Lorsque notre association Acrimed fut créée en 1996, nos combats étaient précurseurs. Critiquer les dérives médiatiques. Combattre l’appropriation des médias par les capitalistes. Dénoncer les mensonges d’État relayés par la presse inféodée aux gouvernements et aux intérêts militaires. S’attaquer à la « circulation circulaire de la désinformation ». Défendre la réappropriation démocratique des médias. Soutenir les journalistes face aux directions autoritaires. Proposer des outils pour reconstruire la presse. Et s’élever contre toutes les formes de censure.
Agir. Critiquer. Proposer.
Et pour nous, l’évidence première était la défense de la liberté d’expression et de la liberté de la presse. Toujours. Le droit à la caricature, naturellement ; et à sa critique, inlassablement.
Comme en 2015, nous aurions aimé ne jamais avoir à le rappeler.

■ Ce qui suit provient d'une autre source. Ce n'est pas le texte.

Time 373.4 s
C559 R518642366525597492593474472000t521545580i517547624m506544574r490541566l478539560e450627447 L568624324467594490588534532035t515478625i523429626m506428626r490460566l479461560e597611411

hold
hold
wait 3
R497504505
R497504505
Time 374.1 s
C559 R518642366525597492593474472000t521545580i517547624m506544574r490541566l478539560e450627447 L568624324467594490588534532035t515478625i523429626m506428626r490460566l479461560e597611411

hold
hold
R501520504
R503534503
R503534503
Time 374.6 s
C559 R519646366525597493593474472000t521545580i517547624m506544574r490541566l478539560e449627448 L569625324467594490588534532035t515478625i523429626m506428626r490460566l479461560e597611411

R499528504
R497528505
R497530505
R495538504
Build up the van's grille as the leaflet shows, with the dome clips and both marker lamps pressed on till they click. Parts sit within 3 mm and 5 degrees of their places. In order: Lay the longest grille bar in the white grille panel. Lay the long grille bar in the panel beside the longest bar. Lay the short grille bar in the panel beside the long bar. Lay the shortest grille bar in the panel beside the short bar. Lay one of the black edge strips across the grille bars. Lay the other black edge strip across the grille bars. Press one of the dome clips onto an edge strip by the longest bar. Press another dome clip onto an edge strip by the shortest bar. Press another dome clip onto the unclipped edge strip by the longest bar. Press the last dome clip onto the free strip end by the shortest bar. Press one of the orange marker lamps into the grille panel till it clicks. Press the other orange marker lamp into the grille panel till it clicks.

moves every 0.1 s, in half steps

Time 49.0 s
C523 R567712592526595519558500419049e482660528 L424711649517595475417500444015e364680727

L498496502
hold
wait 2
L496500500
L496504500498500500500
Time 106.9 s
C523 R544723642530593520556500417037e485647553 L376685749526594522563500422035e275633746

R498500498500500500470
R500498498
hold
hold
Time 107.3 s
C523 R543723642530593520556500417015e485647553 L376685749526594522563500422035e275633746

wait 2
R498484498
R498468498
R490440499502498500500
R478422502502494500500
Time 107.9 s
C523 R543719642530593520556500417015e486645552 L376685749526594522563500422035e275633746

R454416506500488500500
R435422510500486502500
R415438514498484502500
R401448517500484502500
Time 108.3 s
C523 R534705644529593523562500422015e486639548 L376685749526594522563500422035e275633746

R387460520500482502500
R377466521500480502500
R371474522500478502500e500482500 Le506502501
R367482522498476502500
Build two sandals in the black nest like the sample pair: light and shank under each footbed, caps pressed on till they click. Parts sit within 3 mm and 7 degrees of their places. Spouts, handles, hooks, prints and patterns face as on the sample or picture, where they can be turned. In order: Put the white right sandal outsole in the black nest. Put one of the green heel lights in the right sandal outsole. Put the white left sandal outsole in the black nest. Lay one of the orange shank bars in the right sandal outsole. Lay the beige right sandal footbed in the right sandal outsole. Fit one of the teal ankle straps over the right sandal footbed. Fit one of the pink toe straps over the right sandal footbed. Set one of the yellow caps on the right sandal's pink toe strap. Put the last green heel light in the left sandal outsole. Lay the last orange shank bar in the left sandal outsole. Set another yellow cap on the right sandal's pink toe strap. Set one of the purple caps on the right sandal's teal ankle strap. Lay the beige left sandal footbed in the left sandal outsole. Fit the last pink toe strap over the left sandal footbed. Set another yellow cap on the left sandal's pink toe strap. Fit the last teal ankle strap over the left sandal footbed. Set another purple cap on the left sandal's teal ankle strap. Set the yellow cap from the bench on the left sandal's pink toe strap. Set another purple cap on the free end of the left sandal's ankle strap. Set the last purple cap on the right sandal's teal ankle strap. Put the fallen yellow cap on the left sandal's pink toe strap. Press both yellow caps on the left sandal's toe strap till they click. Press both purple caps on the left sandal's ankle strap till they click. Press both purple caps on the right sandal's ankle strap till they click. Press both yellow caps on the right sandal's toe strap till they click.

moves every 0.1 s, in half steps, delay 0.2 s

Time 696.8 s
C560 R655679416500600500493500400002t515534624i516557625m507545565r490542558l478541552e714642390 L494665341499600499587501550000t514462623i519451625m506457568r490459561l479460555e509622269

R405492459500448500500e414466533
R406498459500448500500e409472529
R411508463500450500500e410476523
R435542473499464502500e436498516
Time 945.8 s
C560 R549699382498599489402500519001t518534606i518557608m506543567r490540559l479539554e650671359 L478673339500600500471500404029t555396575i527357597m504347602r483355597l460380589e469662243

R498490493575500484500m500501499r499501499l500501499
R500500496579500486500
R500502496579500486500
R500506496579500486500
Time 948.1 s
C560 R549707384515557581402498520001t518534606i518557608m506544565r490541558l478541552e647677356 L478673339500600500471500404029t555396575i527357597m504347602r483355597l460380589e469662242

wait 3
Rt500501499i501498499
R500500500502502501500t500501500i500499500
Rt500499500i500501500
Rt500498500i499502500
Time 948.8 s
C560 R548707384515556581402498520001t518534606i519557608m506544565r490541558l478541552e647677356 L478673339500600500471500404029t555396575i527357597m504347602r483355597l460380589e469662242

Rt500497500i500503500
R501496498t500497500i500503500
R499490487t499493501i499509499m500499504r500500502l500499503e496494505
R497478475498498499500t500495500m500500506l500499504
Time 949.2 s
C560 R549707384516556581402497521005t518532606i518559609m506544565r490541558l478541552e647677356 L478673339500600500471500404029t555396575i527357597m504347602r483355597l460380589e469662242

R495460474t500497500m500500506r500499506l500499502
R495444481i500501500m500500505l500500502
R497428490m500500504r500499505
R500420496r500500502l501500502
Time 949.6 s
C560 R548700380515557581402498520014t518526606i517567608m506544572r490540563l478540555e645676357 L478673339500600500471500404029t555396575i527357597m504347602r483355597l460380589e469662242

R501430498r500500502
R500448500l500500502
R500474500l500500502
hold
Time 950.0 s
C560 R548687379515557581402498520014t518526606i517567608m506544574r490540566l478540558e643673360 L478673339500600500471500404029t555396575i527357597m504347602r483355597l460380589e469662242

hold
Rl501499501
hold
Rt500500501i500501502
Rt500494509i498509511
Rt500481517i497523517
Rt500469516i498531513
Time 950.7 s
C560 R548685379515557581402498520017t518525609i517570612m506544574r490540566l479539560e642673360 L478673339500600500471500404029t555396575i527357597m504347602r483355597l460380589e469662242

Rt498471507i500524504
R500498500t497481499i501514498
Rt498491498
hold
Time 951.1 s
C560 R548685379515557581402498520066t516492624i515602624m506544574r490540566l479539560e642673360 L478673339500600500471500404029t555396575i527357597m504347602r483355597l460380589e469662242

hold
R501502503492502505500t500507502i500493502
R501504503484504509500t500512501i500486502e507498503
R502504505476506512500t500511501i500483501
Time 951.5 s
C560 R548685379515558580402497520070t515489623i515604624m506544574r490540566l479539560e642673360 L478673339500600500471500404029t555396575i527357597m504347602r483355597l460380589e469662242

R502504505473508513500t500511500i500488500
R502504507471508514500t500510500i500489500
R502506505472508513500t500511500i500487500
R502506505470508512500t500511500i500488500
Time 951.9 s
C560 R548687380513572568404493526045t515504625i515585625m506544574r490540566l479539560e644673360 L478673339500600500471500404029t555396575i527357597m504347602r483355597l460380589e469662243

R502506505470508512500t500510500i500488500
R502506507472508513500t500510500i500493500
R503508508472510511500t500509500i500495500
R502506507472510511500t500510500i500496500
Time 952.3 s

Un enseignant, Samuel Paty, qui avait montré des caricatures à ses élèves, a été assassiné par un intégriste islamiste. Encore une fois, un homme est mort, cinq ans après les attentats contre Charlie Hebdo. Nos pensées vont vers ce professeur, ses proches, ses collègues, ses élèves. Et aussi vers les journalistes et les dessinateurs qui, en France et partout dans le monde, ont péri pour avoir fait usage de leur liberté d’expression et pour avoir voulu informer.
Cet acte ignoble, et l’émotion qu’il a légitimement suscitée, ont été accompagnés de graves dérives médiatiques. Recherche obsessionnelle de boucs émissaires, stigmatisation des musulmans, déluge de fausses nouvelles ou d’informations non vérifiées, course aux « scoops », piétinement du pluralisme, mise en scène de « débats » où le commentaire hystérique prime sur la réflexion, surenchère sécuritaire et prescription de mesures liberticides, débats irresponsables sur de possibles renoncements provisoires ou partiels à l’État de droit…
L’instrumentalisation d’un drame ajoute du malheur au malheur. Ce contexte grave nous appelle à redoubler d’efforts dans notre critique des médias, et dans notre lutte contre toutes les menaces à la liberté d’expression.
Pour Acrimed, le combat continue. Et le travail est immense.